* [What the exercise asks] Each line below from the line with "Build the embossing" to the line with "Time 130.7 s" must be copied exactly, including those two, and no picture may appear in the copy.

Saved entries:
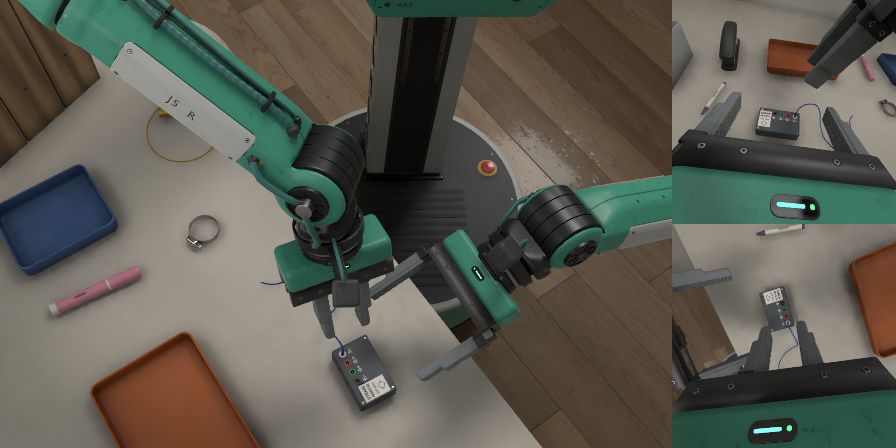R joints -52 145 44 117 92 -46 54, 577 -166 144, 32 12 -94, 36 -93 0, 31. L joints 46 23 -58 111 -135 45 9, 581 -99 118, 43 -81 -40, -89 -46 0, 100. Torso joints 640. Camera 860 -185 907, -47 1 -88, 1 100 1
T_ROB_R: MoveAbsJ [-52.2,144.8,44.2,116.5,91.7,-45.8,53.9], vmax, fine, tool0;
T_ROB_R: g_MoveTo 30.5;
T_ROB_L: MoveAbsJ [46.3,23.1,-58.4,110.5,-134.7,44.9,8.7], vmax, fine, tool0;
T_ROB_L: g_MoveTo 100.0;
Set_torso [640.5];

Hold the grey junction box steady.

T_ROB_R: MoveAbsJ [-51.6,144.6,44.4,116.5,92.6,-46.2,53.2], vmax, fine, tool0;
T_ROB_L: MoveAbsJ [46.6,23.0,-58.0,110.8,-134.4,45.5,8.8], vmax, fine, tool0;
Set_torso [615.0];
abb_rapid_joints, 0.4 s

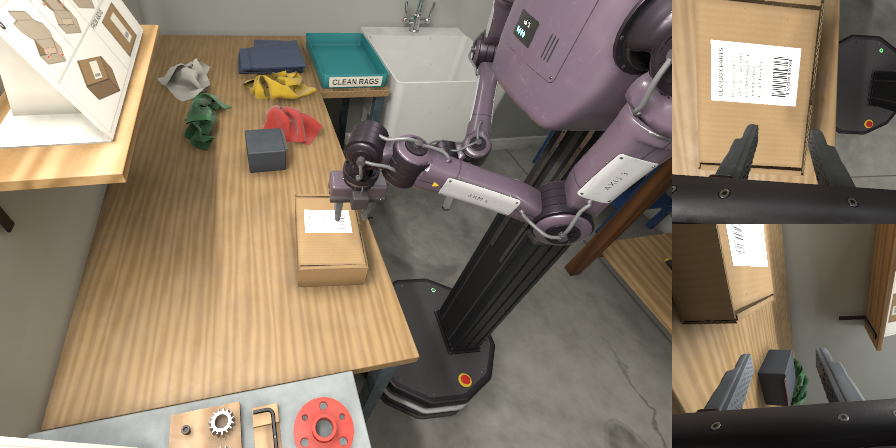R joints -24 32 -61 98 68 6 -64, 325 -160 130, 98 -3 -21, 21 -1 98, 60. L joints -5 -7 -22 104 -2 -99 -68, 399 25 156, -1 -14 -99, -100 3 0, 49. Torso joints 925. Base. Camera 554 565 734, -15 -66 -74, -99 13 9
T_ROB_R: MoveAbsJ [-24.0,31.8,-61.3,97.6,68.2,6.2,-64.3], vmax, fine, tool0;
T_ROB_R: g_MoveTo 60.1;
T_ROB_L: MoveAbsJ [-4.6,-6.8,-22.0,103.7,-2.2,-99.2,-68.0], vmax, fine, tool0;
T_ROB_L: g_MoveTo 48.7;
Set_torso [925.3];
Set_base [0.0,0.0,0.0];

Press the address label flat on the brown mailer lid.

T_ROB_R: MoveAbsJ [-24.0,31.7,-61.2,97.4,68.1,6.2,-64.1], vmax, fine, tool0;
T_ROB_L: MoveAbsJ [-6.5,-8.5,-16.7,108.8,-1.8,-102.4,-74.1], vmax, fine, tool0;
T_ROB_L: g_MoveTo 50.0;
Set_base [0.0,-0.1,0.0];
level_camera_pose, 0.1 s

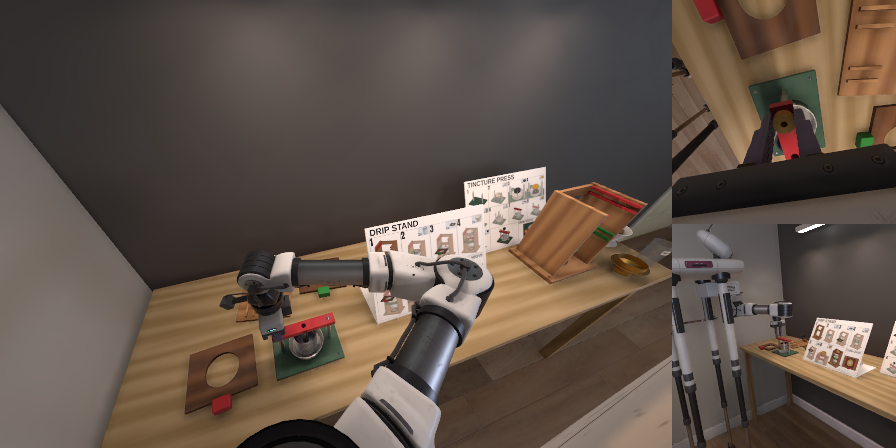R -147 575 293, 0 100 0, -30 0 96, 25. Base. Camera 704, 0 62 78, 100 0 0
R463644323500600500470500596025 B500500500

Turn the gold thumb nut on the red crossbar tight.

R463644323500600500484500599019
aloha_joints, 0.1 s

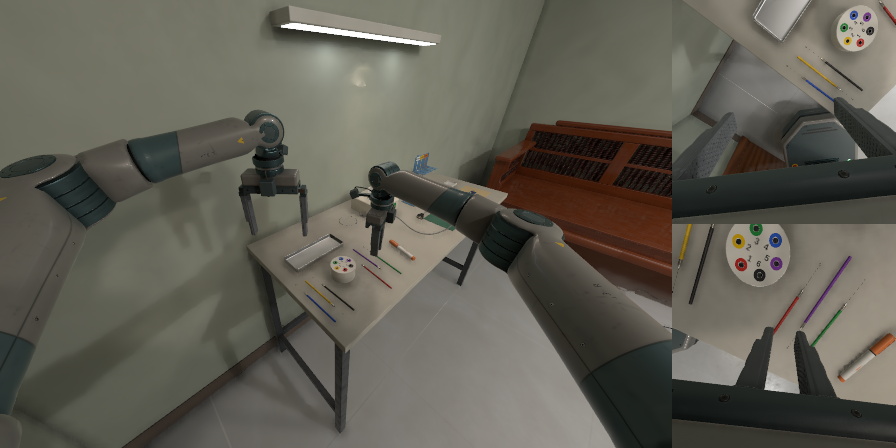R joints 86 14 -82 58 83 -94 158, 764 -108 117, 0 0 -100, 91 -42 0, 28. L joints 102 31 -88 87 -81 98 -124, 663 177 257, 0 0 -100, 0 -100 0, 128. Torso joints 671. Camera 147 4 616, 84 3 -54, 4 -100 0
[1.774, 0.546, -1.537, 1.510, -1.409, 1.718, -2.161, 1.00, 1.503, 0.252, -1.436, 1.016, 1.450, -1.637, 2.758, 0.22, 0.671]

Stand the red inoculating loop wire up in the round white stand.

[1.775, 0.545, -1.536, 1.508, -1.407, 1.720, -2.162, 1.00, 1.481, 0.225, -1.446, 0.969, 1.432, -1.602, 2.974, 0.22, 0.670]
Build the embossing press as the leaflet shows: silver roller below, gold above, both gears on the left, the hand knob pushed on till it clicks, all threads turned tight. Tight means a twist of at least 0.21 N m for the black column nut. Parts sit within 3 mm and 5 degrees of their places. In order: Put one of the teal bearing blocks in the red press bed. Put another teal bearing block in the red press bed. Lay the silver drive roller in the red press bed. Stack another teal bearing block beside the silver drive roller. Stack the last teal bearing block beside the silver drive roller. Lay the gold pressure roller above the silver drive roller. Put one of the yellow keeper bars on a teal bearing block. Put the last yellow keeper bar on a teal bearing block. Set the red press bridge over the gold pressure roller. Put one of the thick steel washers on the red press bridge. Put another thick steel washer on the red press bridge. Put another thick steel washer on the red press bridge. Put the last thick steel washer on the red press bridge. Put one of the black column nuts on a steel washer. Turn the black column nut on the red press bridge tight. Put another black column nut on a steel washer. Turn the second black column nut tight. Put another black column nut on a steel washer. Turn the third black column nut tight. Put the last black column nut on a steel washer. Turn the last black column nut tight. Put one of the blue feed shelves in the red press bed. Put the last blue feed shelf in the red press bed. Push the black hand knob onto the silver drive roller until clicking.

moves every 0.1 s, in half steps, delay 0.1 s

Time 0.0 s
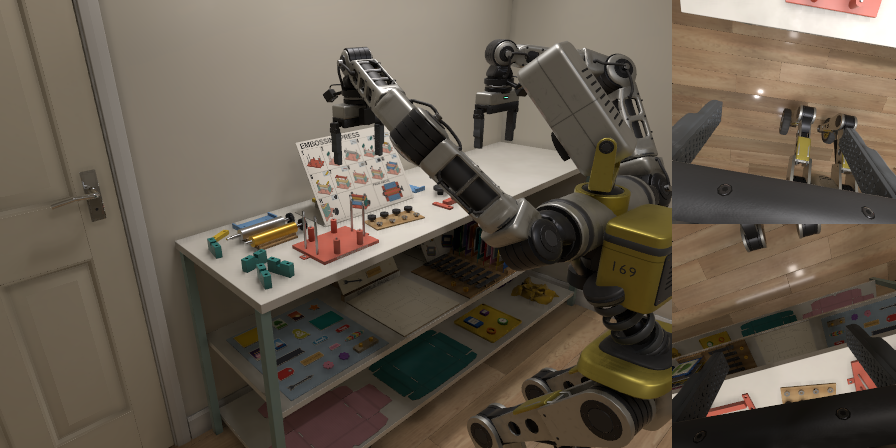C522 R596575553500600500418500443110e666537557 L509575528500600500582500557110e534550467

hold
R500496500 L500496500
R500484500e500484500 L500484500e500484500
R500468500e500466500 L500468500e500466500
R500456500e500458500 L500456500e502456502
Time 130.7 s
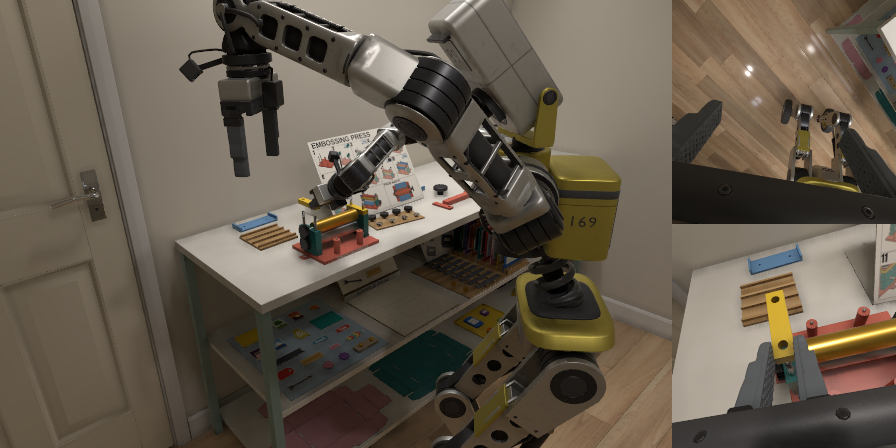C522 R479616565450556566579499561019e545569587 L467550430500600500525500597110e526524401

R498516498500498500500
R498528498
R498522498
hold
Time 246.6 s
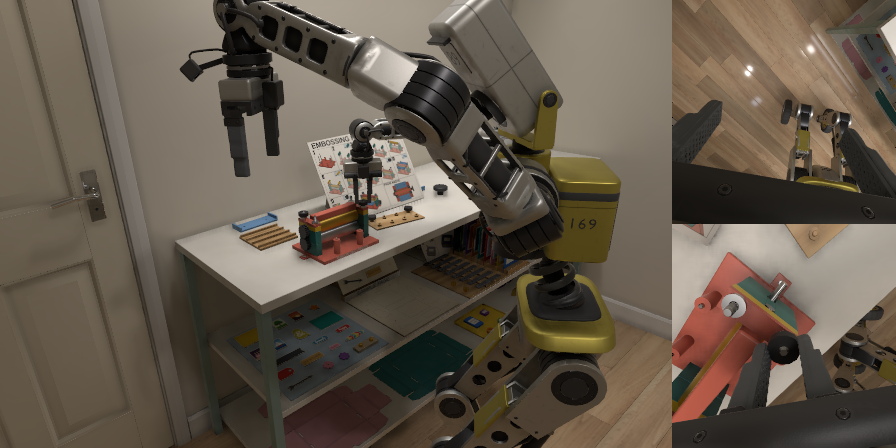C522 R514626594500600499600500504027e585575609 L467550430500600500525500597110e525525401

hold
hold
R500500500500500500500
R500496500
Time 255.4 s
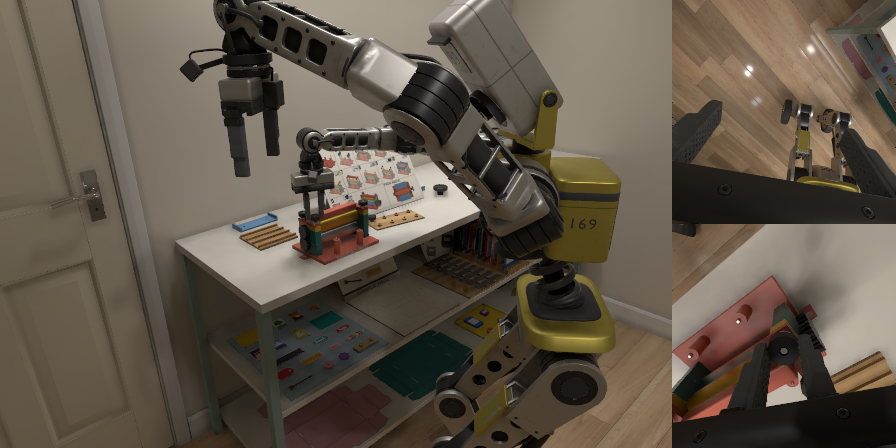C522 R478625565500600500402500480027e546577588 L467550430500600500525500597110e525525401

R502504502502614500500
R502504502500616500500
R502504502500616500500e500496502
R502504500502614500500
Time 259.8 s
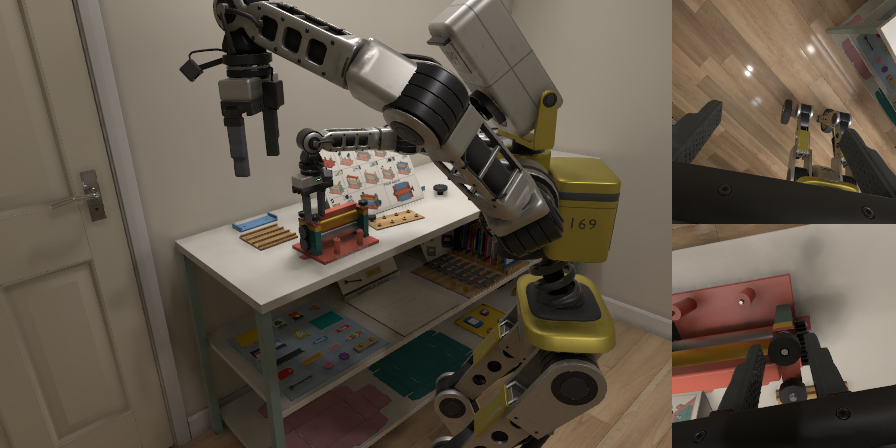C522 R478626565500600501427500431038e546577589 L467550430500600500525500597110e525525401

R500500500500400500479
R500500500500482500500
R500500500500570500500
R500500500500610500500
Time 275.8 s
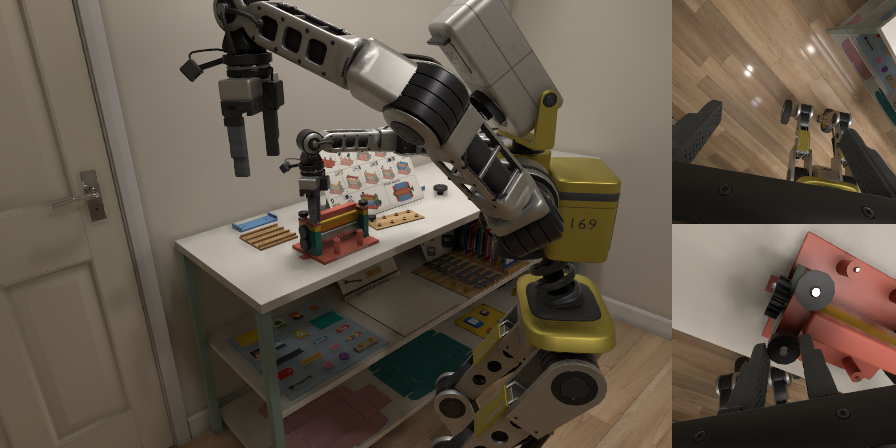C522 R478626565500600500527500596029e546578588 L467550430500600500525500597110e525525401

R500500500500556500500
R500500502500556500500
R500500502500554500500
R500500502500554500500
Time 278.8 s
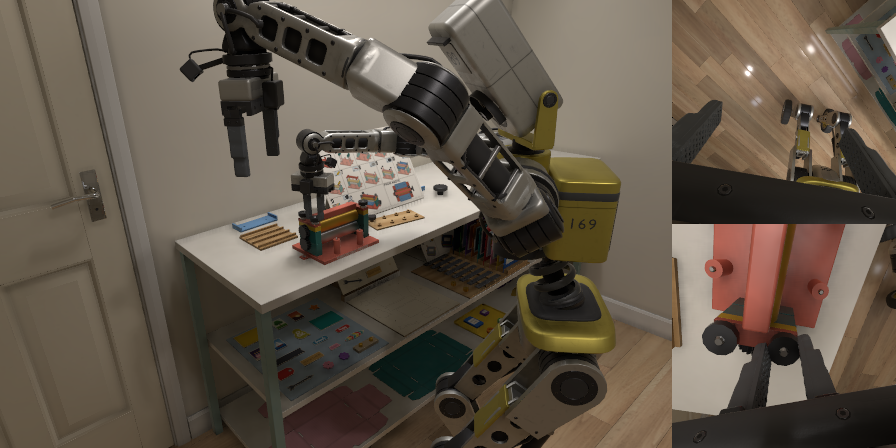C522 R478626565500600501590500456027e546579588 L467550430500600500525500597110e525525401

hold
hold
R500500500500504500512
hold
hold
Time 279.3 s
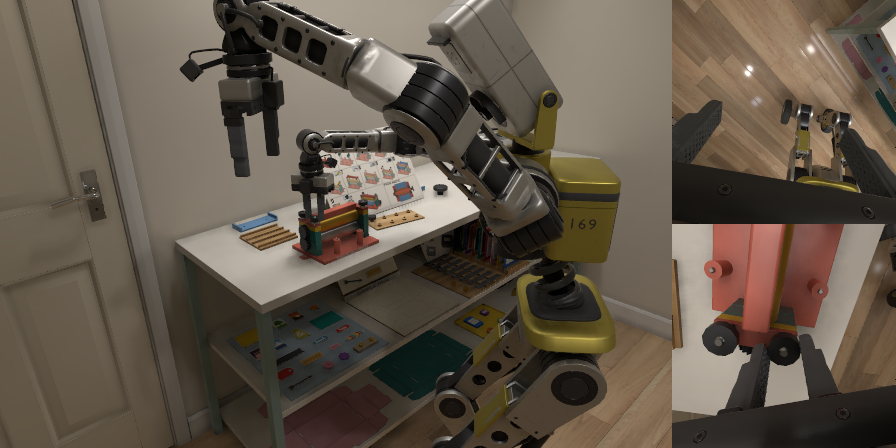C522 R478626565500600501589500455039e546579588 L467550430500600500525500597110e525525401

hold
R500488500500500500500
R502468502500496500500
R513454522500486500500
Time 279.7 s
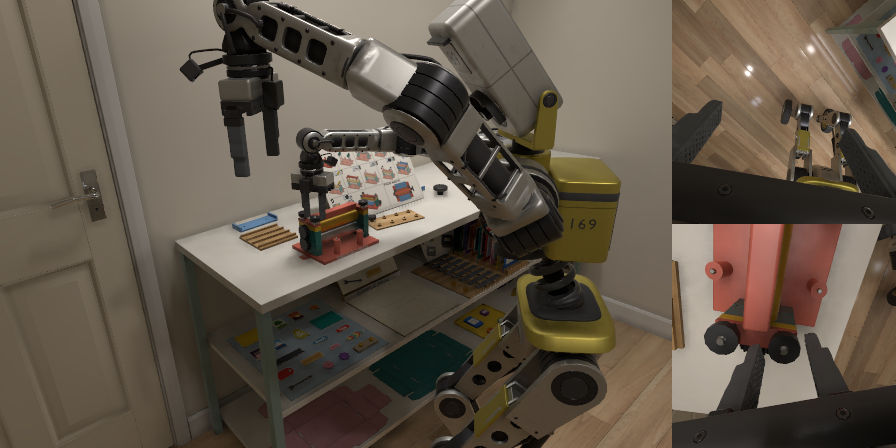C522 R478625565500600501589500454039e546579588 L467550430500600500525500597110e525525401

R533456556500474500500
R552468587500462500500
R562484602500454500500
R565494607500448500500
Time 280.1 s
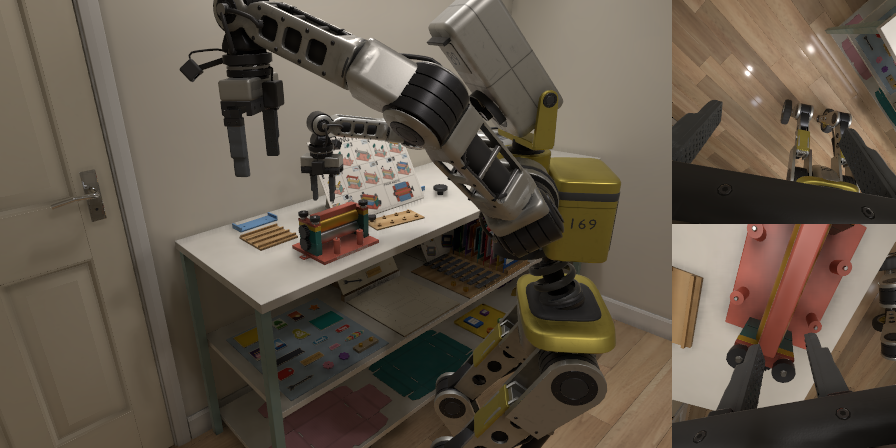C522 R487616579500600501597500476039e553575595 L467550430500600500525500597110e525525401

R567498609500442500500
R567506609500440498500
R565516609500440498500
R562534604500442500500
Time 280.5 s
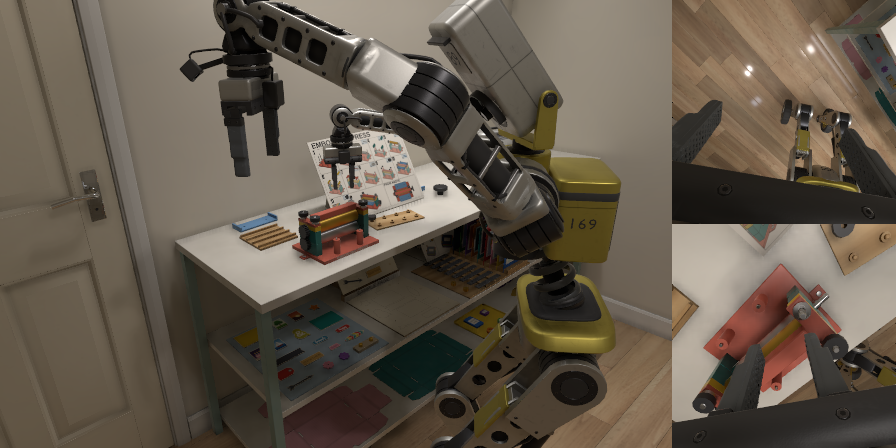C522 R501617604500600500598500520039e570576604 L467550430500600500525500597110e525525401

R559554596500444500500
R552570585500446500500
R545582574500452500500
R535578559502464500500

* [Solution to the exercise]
Build the embossing press as the leaflet shows: silver roller below, gold above, both gears on the left, the hand knob pushed on till it clicks, all threads turned tight. Tight means a twist of at least 0.21 N m for the black column nut. Parts sit within 3 mm and 5 degrees of their places. In order: Put one of the teal bearing blocks in the red press bed. Put another teal bearing block in the red press bed. Lay the silver drive roller in the red press bed. Stack another teal bearing block beside the silver drive roller. Stack the last teal bearing block beside the silver drive roller. Lay the gold pressure roller above the silver drive roller. Put one of the yellow keeper bars on a teal bearing block. Put the last yellow keeper bar on a teal bearing block. Set the red press bridge over the gold pressure roller. Put one of the thick steel washers on the red press bridge. Put another thick steel washer on the red press bridge. Put another thick steel washer on the red press bridge. Put the last thick steel washer on the red press bridge. Put one of the black column nuts on a steel washer. Turn the black column nut on the red press bridge tight. Put another black column nut on a steel washer. Turn the second black column nut tight. Put another black column nut on a steel washer. Turn the third black column nut tight. Put the last black column nut on a steel washer. Turn the last black column nut tight. Put one of the blue feed shelves in the red press bed. Put the last blue feed shelf in the red press bed. Push the black hand knob onto the silver drive roller until clicking.

moves every 0.1 s, in half steps, delay 0.1 s

Time 0.0 s
C522 R596575553500600500418500443110e666537557 L509575528500600500582500557110e534550467

hold
R500496500 L500496500
R500484500e500484500 L500484500e500484500
R500468500e500466500 L500468500e500466500
R500456500e500458500 L500456500e502456502
Time 130.7 s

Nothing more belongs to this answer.